Since they are essentially the same, then it shouldn’t be any surprise when the implementation of SomeAMethod doesn’t know anything about v. Without know that they are the same, I was thinking that the receiver of had to be v and since it wasn’t was at a bit of a loss. That what appears to OO-centric me as a loss of information about the receiver of the method call is really a misunderstanding, by me, of what the receiver actually is. It’s not v, it’s v.A.

So it seems that v.SomeAMethod() is a syntactic convenience provided by Go for the programmer. And maybe a little more.

So this leaves polymorphism in Go as pretty much entirely provided by interfaces. Interfaces consist of a set of named methods. It is not possible to explicitly state that a type satisfies an interface, the compiler works that out. The convenience is extended a little by applying the syntactic trick of dropping the member name for anonymous members when deciding what methods are implemented by the type. And so SomeAMethod is a method offered by B because it’s offered by A.

This kind of thing is often referred to as delegation. In this case, B delegates the SomeAMethod to it’s anonymous A. The trick with delegation is what is the receiver (i.e. self) in the method. In Go the receiver is the anonymous A instance of the B instance v. If, instead, the receiver was v, then we’d have the delegation found in programming languages like self and even JavaScript. And that kind of delegation is equivalent to inheritance. The important difference is where methods called within the delegated method are looked for.

 Posted by at 3:23 pm
Jun 262012
 

Update: I’ve posted a followup Followup to A Rubyist has Some Difficulties with Go: Limits to Polymorphism and Method Dispatch in Go that addresses my current thoughts about the last point in this article.

Update: There’s a thread discussing this post on the Golang-nuts mailing list and I hope that pointer works for you.

Update: Steven Degutis has posted an article Ruby Accessors Considered Pernicious in response to part of this post and the thread on the golang group.
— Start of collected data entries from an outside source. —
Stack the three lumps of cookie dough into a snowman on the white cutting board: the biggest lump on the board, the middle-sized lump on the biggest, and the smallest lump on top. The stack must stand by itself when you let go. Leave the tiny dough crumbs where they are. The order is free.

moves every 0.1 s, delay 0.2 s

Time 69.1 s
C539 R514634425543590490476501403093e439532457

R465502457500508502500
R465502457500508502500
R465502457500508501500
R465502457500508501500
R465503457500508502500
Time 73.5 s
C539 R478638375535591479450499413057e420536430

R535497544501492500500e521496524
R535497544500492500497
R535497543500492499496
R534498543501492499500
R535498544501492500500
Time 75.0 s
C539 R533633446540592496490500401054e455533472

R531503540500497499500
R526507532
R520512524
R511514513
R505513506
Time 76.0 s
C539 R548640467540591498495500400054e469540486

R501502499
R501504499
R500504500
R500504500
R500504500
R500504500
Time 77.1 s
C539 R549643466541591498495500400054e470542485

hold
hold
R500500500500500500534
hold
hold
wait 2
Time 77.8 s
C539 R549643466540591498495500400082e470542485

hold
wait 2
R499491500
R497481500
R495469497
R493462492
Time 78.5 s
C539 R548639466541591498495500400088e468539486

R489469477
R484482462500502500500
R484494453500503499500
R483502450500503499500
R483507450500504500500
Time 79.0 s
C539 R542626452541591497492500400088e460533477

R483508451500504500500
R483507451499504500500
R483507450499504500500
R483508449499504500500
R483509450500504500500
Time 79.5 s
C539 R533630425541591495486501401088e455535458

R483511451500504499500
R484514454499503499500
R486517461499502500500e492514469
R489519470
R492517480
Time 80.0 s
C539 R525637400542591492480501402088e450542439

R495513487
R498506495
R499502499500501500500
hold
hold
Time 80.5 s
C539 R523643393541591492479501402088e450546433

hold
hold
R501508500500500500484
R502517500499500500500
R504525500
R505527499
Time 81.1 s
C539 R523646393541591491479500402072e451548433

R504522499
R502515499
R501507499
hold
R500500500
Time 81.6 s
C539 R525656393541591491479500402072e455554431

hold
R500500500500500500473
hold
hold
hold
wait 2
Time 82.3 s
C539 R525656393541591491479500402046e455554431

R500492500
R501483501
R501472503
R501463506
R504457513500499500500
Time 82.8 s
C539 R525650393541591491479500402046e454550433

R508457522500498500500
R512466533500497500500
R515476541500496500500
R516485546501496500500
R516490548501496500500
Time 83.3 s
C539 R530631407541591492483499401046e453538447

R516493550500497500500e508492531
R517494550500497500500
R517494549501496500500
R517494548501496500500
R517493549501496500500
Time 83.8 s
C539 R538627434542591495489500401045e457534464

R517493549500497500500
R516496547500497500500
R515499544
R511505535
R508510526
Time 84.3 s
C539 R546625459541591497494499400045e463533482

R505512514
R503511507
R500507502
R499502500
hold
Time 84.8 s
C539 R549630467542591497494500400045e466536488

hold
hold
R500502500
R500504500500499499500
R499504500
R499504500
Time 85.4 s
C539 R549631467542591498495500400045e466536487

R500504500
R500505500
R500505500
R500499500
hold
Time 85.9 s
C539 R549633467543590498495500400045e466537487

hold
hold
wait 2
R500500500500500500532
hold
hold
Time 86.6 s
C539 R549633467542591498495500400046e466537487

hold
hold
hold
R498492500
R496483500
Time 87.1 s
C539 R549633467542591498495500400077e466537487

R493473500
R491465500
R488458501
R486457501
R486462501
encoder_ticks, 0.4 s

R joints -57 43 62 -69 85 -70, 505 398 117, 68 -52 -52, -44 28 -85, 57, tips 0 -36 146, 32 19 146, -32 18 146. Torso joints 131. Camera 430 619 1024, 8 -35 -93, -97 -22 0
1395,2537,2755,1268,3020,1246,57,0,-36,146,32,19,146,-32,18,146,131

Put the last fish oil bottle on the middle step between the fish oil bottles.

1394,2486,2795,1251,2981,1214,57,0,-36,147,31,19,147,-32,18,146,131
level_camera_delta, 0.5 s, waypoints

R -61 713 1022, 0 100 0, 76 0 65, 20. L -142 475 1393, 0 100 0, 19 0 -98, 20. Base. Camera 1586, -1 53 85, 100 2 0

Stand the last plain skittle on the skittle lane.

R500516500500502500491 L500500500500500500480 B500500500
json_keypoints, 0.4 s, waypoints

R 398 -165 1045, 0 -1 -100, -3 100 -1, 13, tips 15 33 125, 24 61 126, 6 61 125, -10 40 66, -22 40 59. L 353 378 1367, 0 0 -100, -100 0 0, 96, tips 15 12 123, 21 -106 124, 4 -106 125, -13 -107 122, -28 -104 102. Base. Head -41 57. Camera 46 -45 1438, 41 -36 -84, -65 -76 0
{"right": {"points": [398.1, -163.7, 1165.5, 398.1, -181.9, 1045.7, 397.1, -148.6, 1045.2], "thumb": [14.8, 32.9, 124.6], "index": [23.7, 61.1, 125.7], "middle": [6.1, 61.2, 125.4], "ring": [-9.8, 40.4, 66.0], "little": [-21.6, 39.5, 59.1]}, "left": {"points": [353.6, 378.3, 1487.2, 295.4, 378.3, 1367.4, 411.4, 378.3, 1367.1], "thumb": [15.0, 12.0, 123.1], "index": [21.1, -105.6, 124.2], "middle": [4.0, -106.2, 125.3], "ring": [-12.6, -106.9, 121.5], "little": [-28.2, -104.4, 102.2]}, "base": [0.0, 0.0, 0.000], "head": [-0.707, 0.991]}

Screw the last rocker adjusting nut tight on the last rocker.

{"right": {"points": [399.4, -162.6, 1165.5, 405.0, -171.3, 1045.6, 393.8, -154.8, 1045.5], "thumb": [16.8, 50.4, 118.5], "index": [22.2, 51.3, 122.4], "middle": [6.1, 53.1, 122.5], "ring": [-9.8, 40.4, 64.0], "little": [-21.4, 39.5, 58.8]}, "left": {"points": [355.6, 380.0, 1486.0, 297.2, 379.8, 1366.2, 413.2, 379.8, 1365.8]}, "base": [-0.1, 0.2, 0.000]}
He makes some reasonable statements, but as usual, I’ll take the position that while the usual situation shouldn’t play accessor tricks, it’s incredibly valuable for not-so-usual situations.

I’ve been using Golang for perhaps 18 months now, happily and successfully. I’ve implemented quite a number of smallish projects ranging from a couple of hundred lines to maybe a couple of thousand, as well a three or four larger projects of maybe around 5k lines each. Go was a very good fit for these, in some cases a spectacularly good fit.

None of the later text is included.